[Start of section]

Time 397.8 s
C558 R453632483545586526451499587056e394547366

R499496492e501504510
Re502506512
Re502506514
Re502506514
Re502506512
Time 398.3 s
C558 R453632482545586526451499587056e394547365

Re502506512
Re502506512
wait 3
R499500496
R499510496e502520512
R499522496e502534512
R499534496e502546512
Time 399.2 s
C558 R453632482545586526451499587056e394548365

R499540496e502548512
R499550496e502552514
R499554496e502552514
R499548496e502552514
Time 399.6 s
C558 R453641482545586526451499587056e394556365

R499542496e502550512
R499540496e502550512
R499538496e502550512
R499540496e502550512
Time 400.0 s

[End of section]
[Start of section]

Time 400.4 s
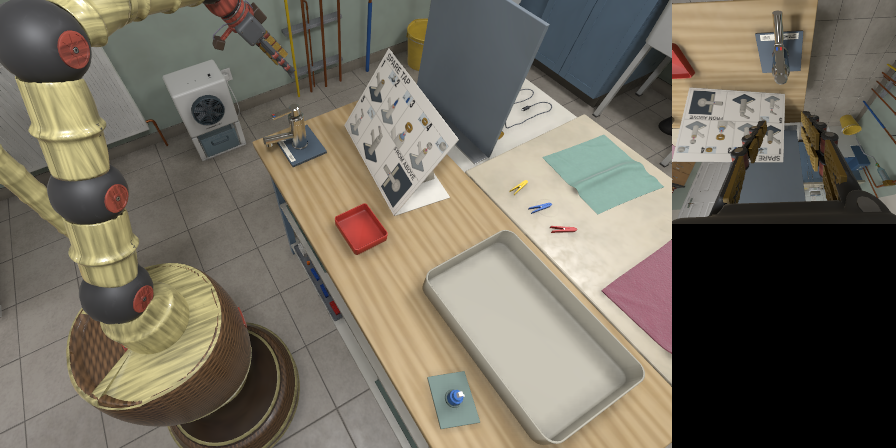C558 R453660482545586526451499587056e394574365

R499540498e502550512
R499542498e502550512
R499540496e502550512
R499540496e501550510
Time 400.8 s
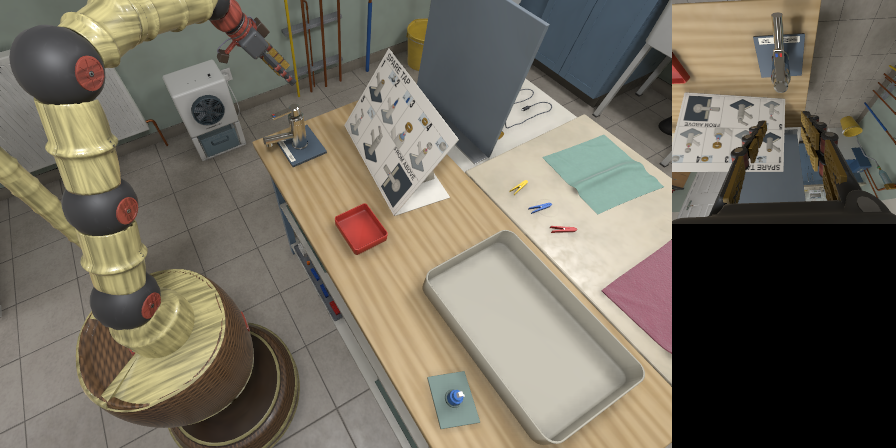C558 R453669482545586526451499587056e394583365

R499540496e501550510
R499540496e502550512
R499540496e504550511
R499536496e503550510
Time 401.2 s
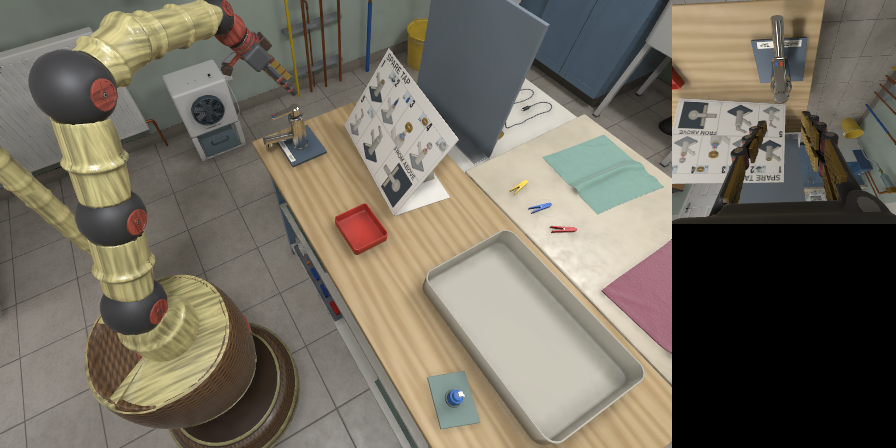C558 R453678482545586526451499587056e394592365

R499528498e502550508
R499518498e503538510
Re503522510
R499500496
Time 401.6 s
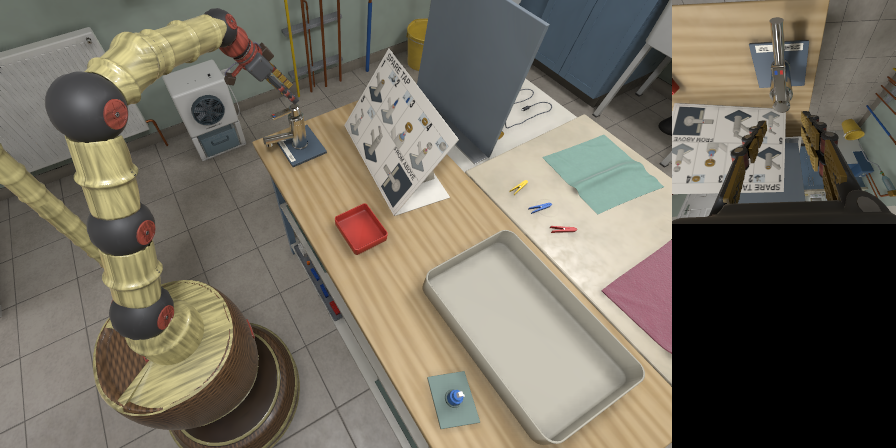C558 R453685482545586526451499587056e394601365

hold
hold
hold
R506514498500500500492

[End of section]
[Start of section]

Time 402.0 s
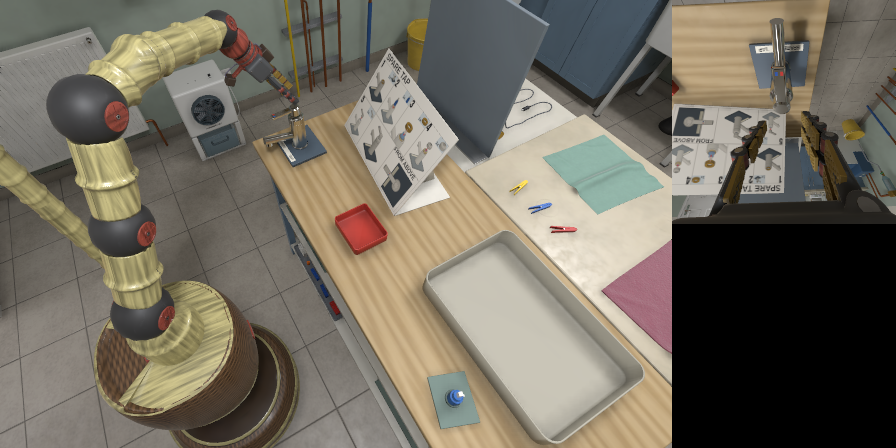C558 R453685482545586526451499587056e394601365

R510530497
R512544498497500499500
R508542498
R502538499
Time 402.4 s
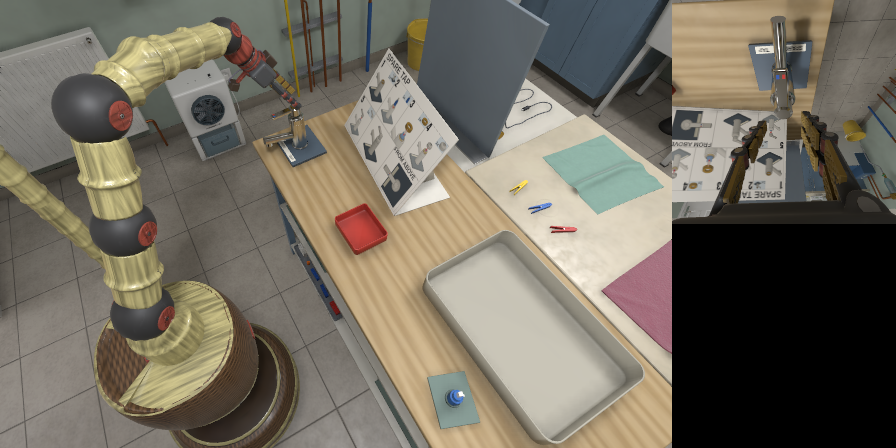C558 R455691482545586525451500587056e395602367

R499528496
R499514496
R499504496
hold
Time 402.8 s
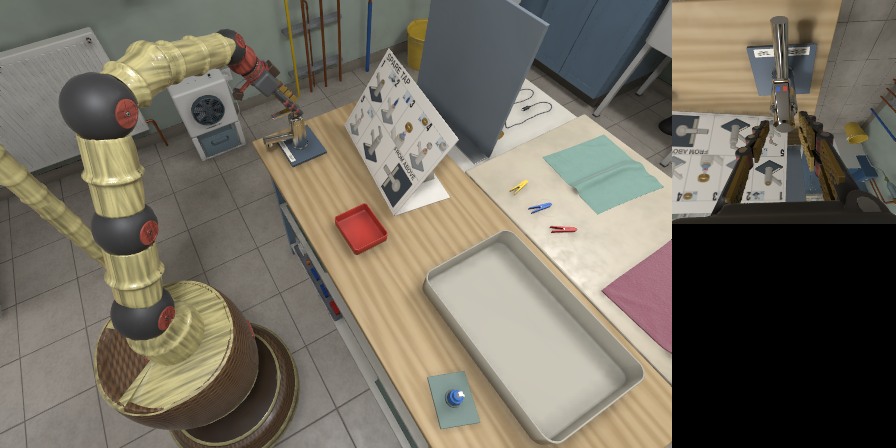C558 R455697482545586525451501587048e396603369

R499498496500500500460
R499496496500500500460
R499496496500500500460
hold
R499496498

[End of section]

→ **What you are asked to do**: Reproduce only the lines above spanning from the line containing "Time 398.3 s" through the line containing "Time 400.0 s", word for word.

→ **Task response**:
Time 398.3 s
C558 R453632482545586526451499587056e394547365

Re502506512
Re502506512
wait 3
R499500496
R499510496e502520512
R499522496e502534512
R499534496e502546512
Time 399.2 s
C558 R453632482545586526451499587056e394548365

R499540496e502548512
R499550496e502552514
R499554496e502552514
R499548496e502552514
Time 399.6 s
C558 R453641482545586526451499587056e394556365

R499542496e502550512
R499540496e502550512
R499538496e502550512
R499540496e502550512
Time 400.0 s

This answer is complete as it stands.